Keeping Kids Healthy
By Drs. Sally Robinson and Keith Bly
Probiotics — meaning for life — are microorganisms that may help with digestion and offer protection from harmful bacteria just as the existing good bacteria in your body already does.
The most common types of probiotics are strains of tiny organisms called bifidobacterium and lactobacillus.
Some formulas are fortified with probiotics, which are live bacteria. They are good or friendly bacteria that are already present at high levels in the digestive system of breast-fed babies.
Prebiotics are nondigestible carbohydrates that act as food for the probiotics. Prebiotics are found in whole grains, bananas, onions, garlic, honey and artichokes.
When probiotics and prebiotics are combined, they are called synbiotics. Yogurt is an example of a synbiotics, which contains the live bacteria and the fuel they need to survive.
Some research has shown that the probiotics mentioned above may prevent or treat disorders such as infectious diarrhea and atopic dermatitis (eczema) in children.
They have been shown to help treat diarrhea after treatment with certain antibiotics.
In formula-fed babies, the introduction of probiotics is designed to promote a balance of bacteria in your baby’s intestines and offset the growth of unfriendly organisms that could cause infections and inflammation.
Other possible health benefits are being studied as well, including whether probiotics can lower your child’s risk of food-related allergies and asthma, prevent urinary tract infections, or improve the symptoms of infant colic.
Side effects are rare.

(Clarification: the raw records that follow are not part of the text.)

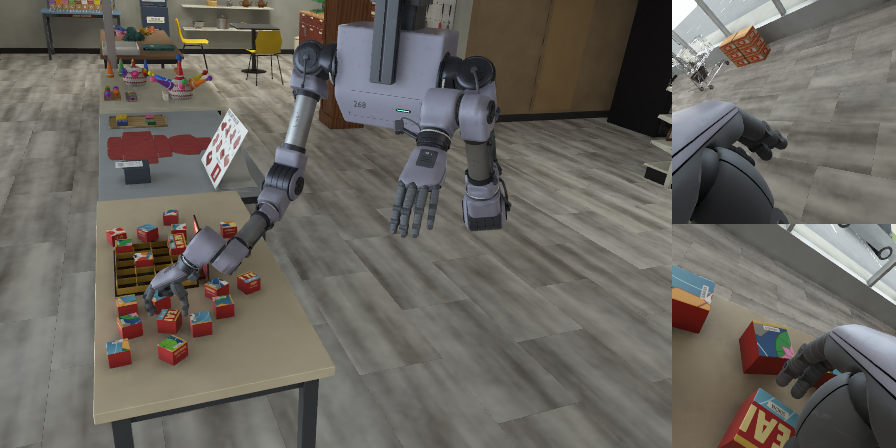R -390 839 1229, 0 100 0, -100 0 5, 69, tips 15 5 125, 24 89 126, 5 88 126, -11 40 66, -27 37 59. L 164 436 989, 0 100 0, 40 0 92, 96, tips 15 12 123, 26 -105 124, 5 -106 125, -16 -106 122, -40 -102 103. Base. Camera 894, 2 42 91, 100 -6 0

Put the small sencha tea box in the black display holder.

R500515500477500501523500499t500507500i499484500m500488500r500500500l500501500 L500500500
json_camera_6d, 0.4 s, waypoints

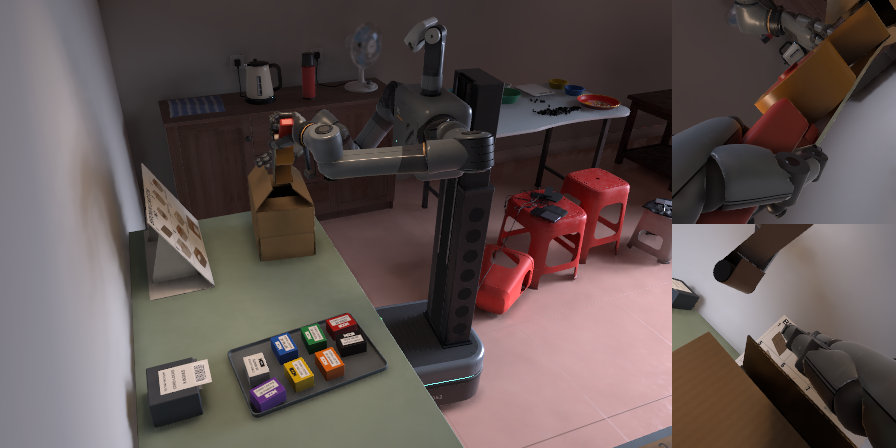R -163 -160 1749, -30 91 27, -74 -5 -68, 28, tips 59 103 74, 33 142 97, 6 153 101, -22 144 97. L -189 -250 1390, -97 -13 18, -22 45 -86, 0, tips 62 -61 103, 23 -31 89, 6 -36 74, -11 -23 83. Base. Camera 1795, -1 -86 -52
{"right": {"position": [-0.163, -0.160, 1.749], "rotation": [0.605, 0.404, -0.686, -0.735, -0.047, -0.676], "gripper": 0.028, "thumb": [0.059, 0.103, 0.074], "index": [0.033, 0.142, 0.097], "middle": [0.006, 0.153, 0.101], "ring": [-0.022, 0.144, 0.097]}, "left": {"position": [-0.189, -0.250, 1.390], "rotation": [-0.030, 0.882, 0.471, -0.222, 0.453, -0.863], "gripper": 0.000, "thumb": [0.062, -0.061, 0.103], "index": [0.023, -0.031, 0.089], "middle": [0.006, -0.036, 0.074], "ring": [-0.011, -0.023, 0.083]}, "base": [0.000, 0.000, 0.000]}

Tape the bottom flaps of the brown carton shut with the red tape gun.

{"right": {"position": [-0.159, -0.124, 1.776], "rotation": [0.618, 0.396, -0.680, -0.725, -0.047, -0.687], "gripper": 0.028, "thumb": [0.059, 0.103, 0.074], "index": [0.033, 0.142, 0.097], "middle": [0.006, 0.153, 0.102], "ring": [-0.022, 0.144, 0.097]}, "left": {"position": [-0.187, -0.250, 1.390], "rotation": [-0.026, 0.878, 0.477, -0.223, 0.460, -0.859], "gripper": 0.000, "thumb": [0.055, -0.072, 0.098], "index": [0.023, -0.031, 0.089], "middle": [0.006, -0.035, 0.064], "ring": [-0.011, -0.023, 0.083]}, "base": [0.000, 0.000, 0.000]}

With many of these health conditions, the evidence confirming any positive effects of prebiotic use is limited and more research is needed.
At this time, any benefits appear to occur only as long as the probiotics are being taken. Once your baby stops consuming probiotic-fortified formula, the bacteria in the intestines will return to their previous levels.
Before giving your child infant formula that is fortified with probiotics, discuss the issue with your health care provider.
Sally Robinson is a clinical professor of pediatrics at UTMB Children’s Hospital, and Keith Bly is an associate professor of pediatrics and director of the UTMB Pediatric Urgent Care Clinics. This column isn’t intended to replace the advice of your child’s physician.